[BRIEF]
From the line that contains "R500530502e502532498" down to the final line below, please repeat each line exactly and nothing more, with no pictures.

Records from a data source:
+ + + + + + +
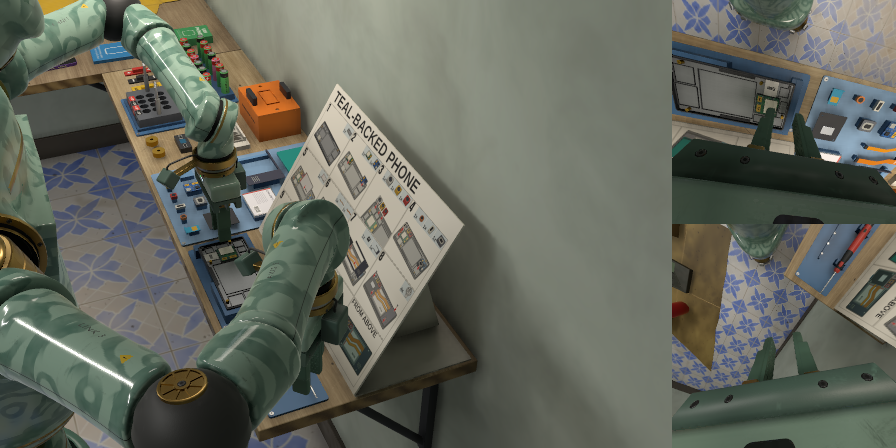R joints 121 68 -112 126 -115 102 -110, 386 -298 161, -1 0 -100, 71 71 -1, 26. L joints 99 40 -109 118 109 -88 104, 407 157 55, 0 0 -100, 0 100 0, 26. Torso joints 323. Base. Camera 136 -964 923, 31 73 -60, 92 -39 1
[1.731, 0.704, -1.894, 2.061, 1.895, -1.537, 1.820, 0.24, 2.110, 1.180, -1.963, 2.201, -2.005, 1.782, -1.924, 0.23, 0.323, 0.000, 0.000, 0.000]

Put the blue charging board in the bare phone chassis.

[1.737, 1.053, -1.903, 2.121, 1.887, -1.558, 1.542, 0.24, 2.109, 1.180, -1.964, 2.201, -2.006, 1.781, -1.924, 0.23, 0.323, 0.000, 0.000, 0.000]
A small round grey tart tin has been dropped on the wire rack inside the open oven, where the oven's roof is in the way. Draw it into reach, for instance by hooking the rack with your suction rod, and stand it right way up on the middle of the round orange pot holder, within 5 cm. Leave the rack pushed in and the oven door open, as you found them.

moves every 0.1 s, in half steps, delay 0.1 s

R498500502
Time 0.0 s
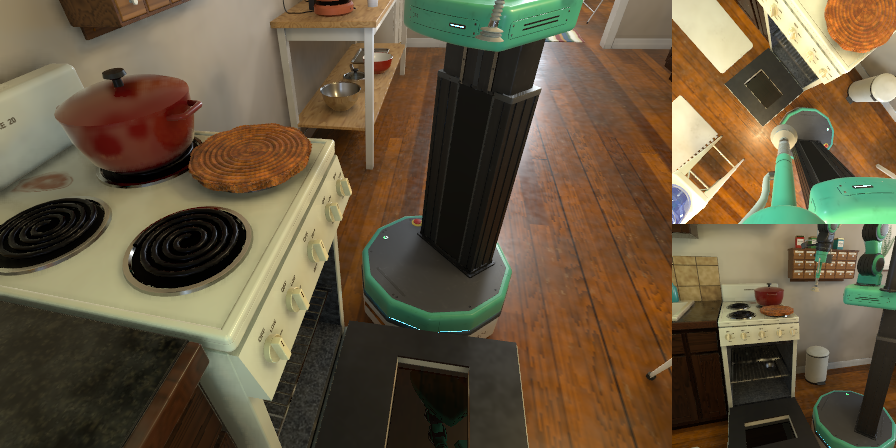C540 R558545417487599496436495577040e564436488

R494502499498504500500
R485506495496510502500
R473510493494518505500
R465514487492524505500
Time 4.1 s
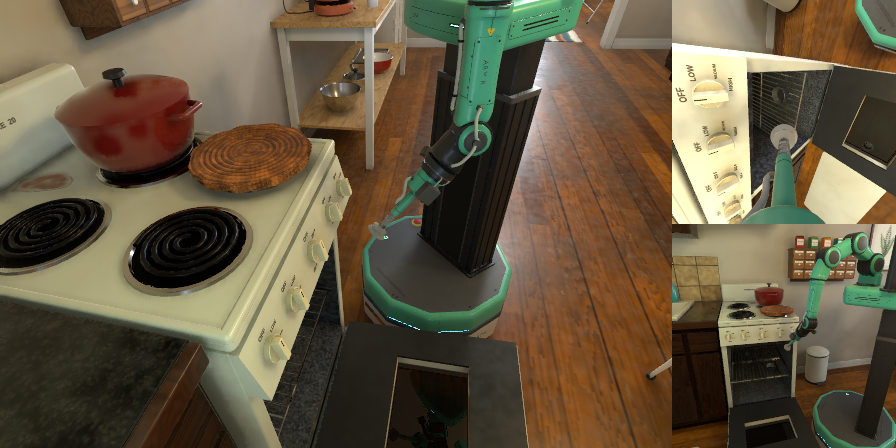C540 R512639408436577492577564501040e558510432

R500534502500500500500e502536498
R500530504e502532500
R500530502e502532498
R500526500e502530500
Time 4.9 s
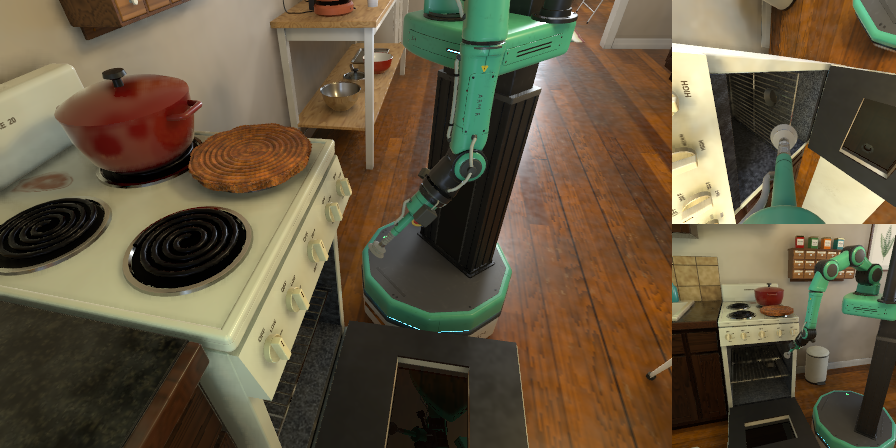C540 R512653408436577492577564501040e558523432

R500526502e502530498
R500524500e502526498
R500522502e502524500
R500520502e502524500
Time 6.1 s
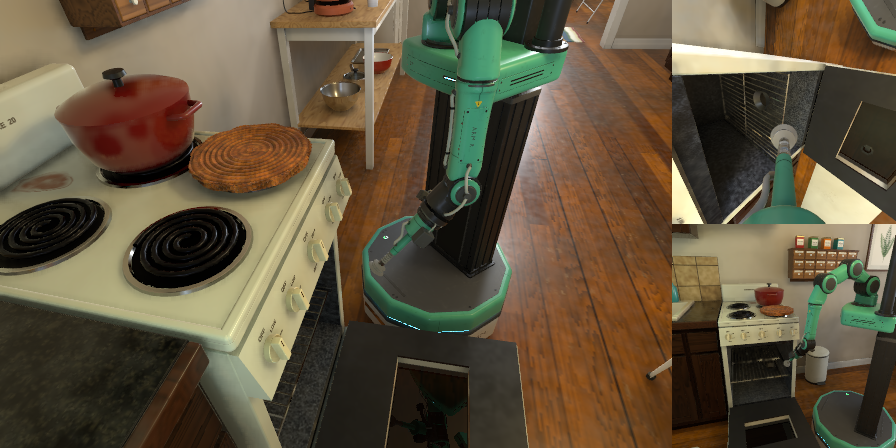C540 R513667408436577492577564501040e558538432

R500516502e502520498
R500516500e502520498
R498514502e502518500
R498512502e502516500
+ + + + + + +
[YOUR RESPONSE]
R500530502e502532498
R500526500e502530500
Time 4.9 s
C540 R512653408436577492577564501040e558523432

R500526502e502530498
R500524500e502526498
R500522502e502524500
R500520502e502524500
Time 6.1 s
C540 R513667408436577492577564501040e558538432

R500516502e502520498
R500516500e502520498
R498514502e502518500
R498512502e502516500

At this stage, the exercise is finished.